So just write “if (img[index] != clone[index]) *cmp=index;”

Now the final value of *cmp is subject to a race condition… if multiple threads have set it, then ONE will have succeeded at the end, but it is undefined which one was that winner.
If you really need a consistent winner, then just use atomicMin(cmp, index) or atomicMax(cmp, index), and at the end of processing, cmp will hold the smallest or largest index respectively.
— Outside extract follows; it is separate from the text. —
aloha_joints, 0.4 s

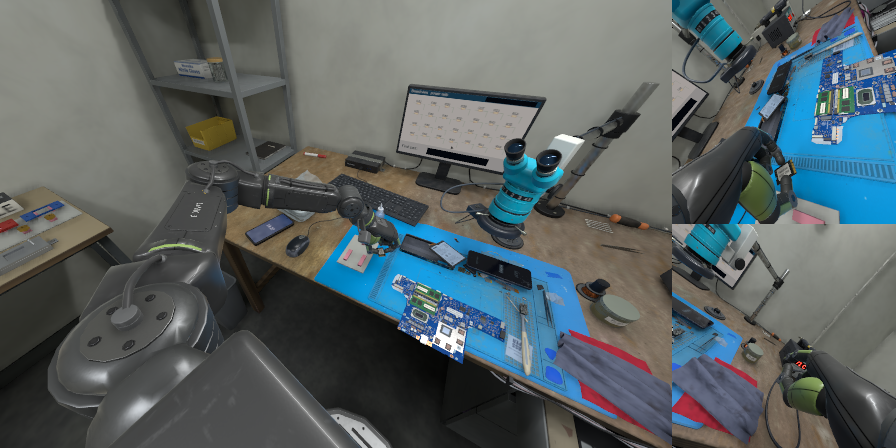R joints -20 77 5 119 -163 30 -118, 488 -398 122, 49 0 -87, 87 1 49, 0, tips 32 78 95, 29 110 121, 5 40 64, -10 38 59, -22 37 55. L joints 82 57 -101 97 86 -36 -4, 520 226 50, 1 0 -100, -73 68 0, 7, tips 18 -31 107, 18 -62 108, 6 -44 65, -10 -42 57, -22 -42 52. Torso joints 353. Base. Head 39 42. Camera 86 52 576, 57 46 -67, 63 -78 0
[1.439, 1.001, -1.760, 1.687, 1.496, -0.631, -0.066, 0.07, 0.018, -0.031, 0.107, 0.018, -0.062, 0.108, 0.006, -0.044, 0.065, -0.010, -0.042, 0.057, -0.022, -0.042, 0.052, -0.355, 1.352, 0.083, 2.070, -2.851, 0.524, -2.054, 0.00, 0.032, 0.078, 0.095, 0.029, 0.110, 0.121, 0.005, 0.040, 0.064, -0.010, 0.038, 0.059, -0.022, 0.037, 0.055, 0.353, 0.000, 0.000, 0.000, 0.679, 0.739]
it seems odd, but this are the two options that i am using:

kernel code here...
__global__ void comparacao_paralela(unsigned char *img, unsigned char *clone, unsigned int *cmp, int N , int width , int widthStep , int nChannels)
{
	unsigned int indice , index;
.
.
.
#ifdef no_race
if (img[indice] != clone[indice])
	atomicExch(&cmp[indice], indice);
#endif
		
#ifdef race
if (img[indice] != clone[indice])
	atomicExch(&cmp[0], 1); //i dont care the indice number, i just need it to be != 0
#endif
.
.
.

end of kernel code

host code:
.
.
.
cudaMemset(CUDAcmp, 0, sizeof(unsigned int) * N);
comparacao_paralelaCPP(nBlocks, blockSize, CUDAClone_data, CUDAClone2_data, CUDAcmp, N, width, widthStep, nChannels);  <== the kernell call
cudaMemcpy(j, CUDAcmp, sizeof(unsigned int) * N, cudaMemcpyDeviceToHost);
#ifdef no_race
		for(k=0 ; k < N ; k++)
			if (j[k] != 0)
			{
				printf("-%d- ",j[k]);
				break;  //breaks this _for_
			}

		if (k == N)
		{
			printf("finalizing!!!!!! \n");
			break;
		}
		else
			printf("still run!!!!!! \n");
#endif

#ifdef race
		if (j[0] != 0)
			printf("-%d- ",j[0]);
		else
		{
			printf("finalizing \n",j[0]);
			break;
		}
#endif

if i set the RACE define, the code SOMETIMES run, SOMETIMES enter in a infinite loop.
if i set the NO_RACE define, the code ALWAYS run!

i REALLY dont know how the race is crushing me up here :(